The double-wattled cassowary is the most popular species in captivity and it is fairly common in European and American zoos, where it is known for its unmistakable appearance. only Weltvogelpark Walsrode in Germany has all three species of cassowary in its collection: single-wattled cassowary and Bennett's cassowary, both of which are endemic to the tropical rainforest of New Guinea, and the dwarf cassowary, the smallest species. If subspecies are recognised, Weltvogelpark Walsrode has Casuarius bennettii westermanni and Casuarius unappendiculatus rufotinctus.

Relationship with humans

Some New Guinea Highlands societies capture cassowary chicks and raise them as semi-tame poultry, for use in ceremonial gift exchanges and as food. They are the only indigenous Australasian animal known to have been partly domesticated by people prior to European arrival. The Maring people of Kundagai sacrificed cassowaries in certain rituals. The Kalam people considered themselves related to cassowaries and did not classify them as birds but as kin.

Attacks

Cassowaries have a reputation for being dangerous to people and domestic animals. During World War II American and Australian troops stationed in New Guinea were warned to steer clear of them. In his 1958 book, Living Birds of the World, ornithologist Ernest Thomas Gilliard wrote:
The inner or second of the three toes is fitted with a long, straight, murderous nail which can sever an arm or eviscerate an abdomen with ease. There are many records of natives being killed by this bird.

This assessment of the danger posed by cassowaries has been repeated in print by authors including Gregory S. Paul and Jared Diamond. A 2003 historical study of 221 cassowary attacks showed that 150 had been against humans: 75% of these had been from cassowaries that had been fed by people, 71% of the time the bird had chased or charged the victim, 15% of the time they kicked. Of the attacks, 73% involved the birds expecting or snatching food, 5% involved defending their natural food sources, 15% involved defending themselves from attack, and 7% involved defending their chicks or eggs.

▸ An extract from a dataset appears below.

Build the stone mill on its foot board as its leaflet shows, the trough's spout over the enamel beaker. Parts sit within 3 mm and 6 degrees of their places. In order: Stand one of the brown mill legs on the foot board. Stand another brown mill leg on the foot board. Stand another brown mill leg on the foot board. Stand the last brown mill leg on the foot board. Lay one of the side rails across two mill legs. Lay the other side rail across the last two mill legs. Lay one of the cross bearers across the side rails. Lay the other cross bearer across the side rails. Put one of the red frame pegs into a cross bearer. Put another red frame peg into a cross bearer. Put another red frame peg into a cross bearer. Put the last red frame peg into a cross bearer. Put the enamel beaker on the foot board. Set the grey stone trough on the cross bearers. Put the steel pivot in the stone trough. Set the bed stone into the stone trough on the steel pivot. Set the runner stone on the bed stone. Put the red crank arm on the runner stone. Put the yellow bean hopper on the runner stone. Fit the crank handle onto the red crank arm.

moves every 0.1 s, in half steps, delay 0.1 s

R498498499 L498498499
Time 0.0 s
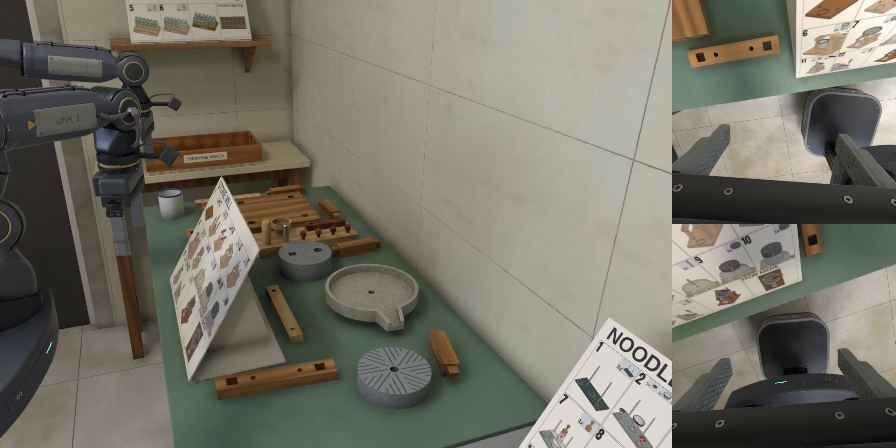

Only one human death was reported among those 150 attacks.
The first documented human death caused by a cassowary was on April 6, 1926. In Australia, 16-year-old Phillip McClean and his brother, age 13, came across a cassowary on their property and decided to try and kill it by striking it with clubs. The bird kicked the younger boy, who fell and ran away as his older brother struck the bird. The older McClean then tripped and fell to the ground. While he was on the ground, the cassowary kicked him in the neck, opening a wound that may have severed his jugular vein. The boy died of his injuries shortly thereafter.
Cassowary strikes to the abdomen are among the rarest of all, but there is one case of a dog that was kicked in the belly in 1995. The blow left no puncture, but there was severe bruising. The dog later died from an apparent intestinal rupture.
Another human death due to a cassowary was recorded in Florida on April 12, 2019. The bird's owner, a 75-year-old man who had raised the animal, was apparently clawed to death after he fell to the ground.